Sinah Common is the area to the south of Ferry Road incorporating the Golf course. The area is now a Site of Special Scientific Interest. The area of water in front of the clubhouse is seemingly nowadays referred to as Sinah Lake although an area within Langstone Harbour that forms a lake at low tide is also known as Sinah Lake. Elements of World War 2 gun batteries and pill boxes are well preserved in this area.

==The Kench==
The Kench is a small natural inlet to the north of Ferry Road. Proposals to change this into a commercial port or marina foundered or were thwarted, and the area is now a designated nature reserve with a handful of houseboats permitted.

==Landmarks and places of interest==
===Ferry Boat Inn===
The inn was known previously by various titles: as the "Norfolk Inn", "Norfolk Lodge (Inn)", "Hayling Ferry Tavern", and the "Duke of Norfolk". The original Norfolk Inn was present before 1776, built to the east of The Kench on the north side of the ferry point. The replacement building at the ferry point, south of Ferry Road, was built from the wreck of HMS Impregnable which sunk in 1799. The current building to the north of ferry was originally where the boathouse stood. Members of the Spraggs family were licensees and owners from at least 1900 until after the mid-twentieth century and were responsible for the "Ferry" rebranding. The Spraggs were also responsible for operation of Hayling Ferry and there was an undoubtedly synergy between the two enterprises. The establishment is no longer a freehouse, having been sold to Stonegate Pub Company, and is variously branded "Ferryboat" both with and without a space.
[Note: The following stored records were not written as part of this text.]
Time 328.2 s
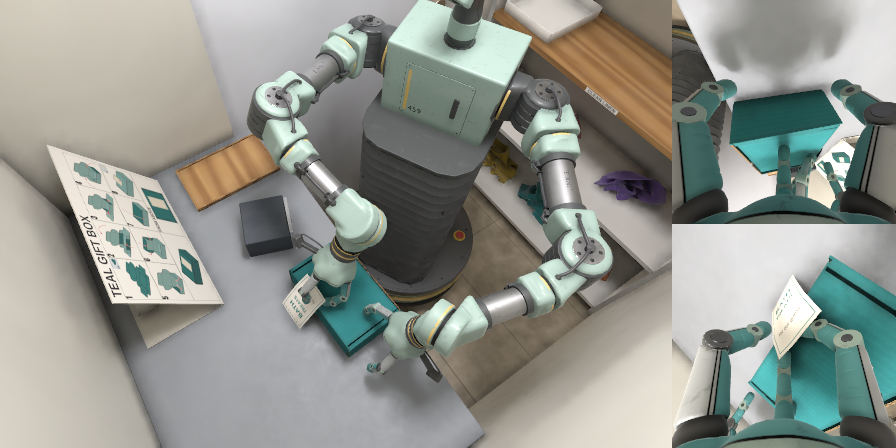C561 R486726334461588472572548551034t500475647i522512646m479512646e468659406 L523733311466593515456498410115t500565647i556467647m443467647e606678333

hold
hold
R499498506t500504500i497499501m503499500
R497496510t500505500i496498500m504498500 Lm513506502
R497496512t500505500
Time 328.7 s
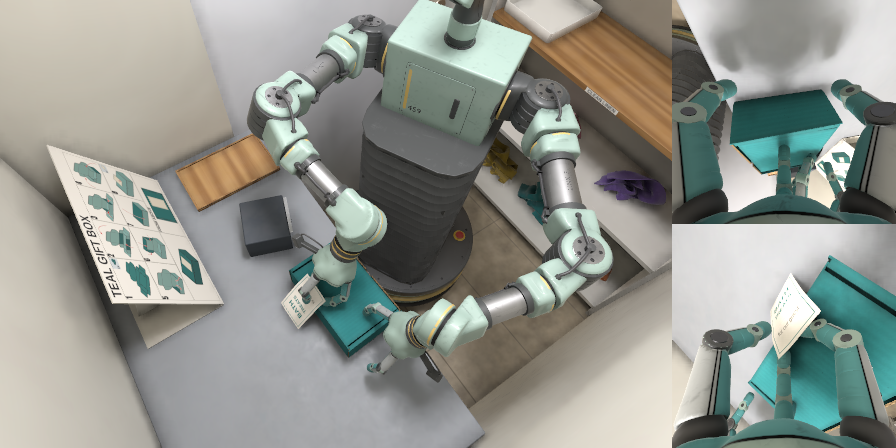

===Other places of interest===
- Sinah Warren Holiday Camp
- Golf Club
- Second World War Pillbox and Gunnery Buildings

==Transport==
The Hayling Ferry links to Portsmouth from the Ferry Point, and has been running for more than 200 years. In March 2015, the service shut down when the Hayling Island Ferry company went into administration after safety problems and repeated fines for carrying too many passengers at once. Service resumed in August 2016 after a fundraising effort which included a £5,000 donation from Richard Branson.

Bus services to the ferry ceased in 2004. Efforts to re-instate the service have taken place at various times.

In 2018, Havant Borough Council realised a long-held ambition for a connecting bus, coming up with £20,000 to fund a six-month trial of a Monday to Friday peak hour bus (numbered 149 – for nostalgic reasons – operated by Portsmouth City Coaches) to perform a circuit of Hayling Island before connecting to the ferry, while on the other side First Solent extended their route 15 from its Eastney terminus in Fort Cumberland Road about half a mile on to the turning circle close to the ferry's landing stage.